ANACONDAS: THE HUNT FOR THE BLOOD ORCHID (2004) * Johnny Messner, KaDee Stickland, Matthew Marsden, Nicholas Gonzalez, Eugene Byrd, Karl Yune, Salli Richardson, Morris Chestnut. (Dir: Dwight H. Little) SSSSsuper Ssssize Sssssnakes Redux!
While it is hard to believe that there was an actual clamor albeit a 7 years later one for a sequel to the marginal hit 'Anaconda' starring Jennifer Lopez and Ice Cube it is even harder to believe that the film is a near-virtual remake only substituting a documentary film-making crew with a scientific expedition that none-the-less winds up the river without a paddle in this rudderless display of new ineptitude.
When a pharmaceutical conglomerate giant decides to listen to a panel of young, go-getting researchers to extract an extremely rare blood orchid from Borneo that may have the key to eternal youth (you can practically here the ka-ching! of millions of cash registers and saliva foaming at the corners of their mouths with greed) they are pressed for time since the flower only blooms once every seven years (of course!) and literally have days to procure the bounty that awaits in the thick no-man's jungle that only offers rogue boat captains (you'd think a multi-gazillion corporation would have their own fleet of ships at the ready but NOOOOOO!!!) in questionably seedy bars with an appropriately slap-dash vessel at the wait.

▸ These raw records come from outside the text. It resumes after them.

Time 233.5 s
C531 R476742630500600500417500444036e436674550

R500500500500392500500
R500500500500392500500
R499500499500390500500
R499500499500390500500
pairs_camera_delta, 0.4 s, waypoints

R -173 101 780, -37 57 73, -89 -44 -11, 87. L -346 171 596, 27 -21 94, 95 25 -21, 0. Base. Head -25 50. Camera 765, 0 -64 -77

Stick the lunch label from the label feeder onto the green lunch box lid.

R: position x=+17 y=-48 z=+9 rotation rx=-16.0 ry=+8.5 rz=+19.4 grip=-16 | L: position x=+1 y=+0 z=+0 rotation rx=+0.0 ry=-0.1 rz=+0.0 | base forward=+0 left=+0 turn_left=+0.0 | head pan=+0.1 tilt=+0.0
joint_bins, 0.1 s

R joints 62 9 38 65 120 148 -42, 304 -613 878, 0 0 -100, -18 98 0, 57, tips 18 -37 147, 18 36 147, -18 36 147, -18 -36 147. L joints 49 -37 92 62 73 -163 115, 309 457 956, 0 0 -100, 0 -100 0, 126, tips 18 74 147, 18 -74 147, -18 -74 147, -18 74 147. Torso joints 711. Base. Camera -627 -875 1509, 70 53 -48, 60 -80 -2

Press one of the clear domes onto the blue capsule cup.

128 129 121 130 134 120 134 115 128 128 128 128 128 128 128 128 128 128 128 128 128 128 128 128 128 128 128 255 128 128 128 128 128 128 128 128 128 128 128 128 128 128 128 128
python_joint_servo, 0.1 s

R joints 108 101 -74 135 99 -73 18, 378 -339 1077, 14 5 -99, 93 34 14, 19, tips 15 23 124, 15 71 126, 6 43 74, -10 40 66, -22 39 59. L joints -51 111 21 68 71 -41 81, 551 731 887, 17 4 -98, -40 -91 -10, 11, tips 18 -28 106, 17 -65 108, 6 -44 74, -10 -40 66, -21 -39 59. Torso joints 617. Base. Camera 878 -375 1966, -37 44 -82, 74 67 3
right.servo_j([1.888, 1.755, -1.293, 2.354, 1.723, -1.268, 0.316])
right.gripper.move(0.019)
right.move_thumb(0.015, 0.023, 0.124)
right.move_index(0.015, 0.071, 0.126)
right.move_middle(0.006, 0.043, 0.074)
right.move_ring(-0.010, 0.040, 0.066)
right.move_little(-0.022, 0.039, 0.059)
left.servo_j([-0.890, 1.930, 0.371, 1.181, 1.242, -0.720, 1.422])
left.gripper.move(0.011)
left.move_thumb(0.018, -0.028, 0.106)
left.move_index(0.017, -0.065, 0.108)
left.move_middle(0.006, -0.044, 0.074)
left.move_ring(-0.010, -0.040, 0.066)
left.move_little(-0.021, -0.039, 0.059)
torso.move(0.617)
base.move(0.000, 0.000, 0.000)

So begins the journey into fear since not one character in this unknown cast emerges with a unique thought as to maybe that this is not a good idea with the fact that it is monsoon season and they have not a clue as to the dangers that lie in waiting (cue the giant deadly snakes!)
Captain Bill Johnson (can he be a more blandly named 'hero'!?!?- played by Messner, who resembles a deflated, charisma-less version of The Rock) skippers the team with his Asian first mate, Tran (Yune) and cute monkey Kong (who gets the most close-ups, I kid you not then the entire cast combined!) in tow with a few problems that derail them over a waterfall and eventually trekking through the treacherous tropical thicket where one-by-one they become prey to a 40 foot anaconda and several of his buddies (we learn that it is mating season How convenient! and it seems a booty call for the cold-blooded reptiles is in order , but first one must eat and the international food court (that would be the untalented cast) is tops of the menu.
The sequel's biggest problems is that there is no one to truly root for, with its cardboard characters : Richardson, the bitchy idiotic company woman who actually whines she's lost her phone after being rescued from a crocodile (!); Marsden the Rico Suave of Doctors Without Frontiers program (I kid you not!); Byrd, the black sacredy cat ala Bill Paxton's Hudson in 'Aliens'; Marsden as the not-to-be-trusted British scientist and Chestnut the only real name actor and substitute 'Boyz N The Hood' alum for Cube basically doing a variation of Samuel L. Jackson's gig in 'Deep Blue Sea'. However Strickland's mousy administrative assistant proves to be the film's wild card as she gets in touch with her inner Sigourney Weaver mid-way through the slogging mess (literally) that is this lame, dunderheaded horror flick that elicits very few scares no thanks to the pedestrian direction by hack Little.
The CGI critters do in fact look more authentic than its predecessor however they are barely on screen long enough to get worked up over but should note that they are effectively quicker in their kills. Wish they could've done the same to the bonehead who greenlit this loser.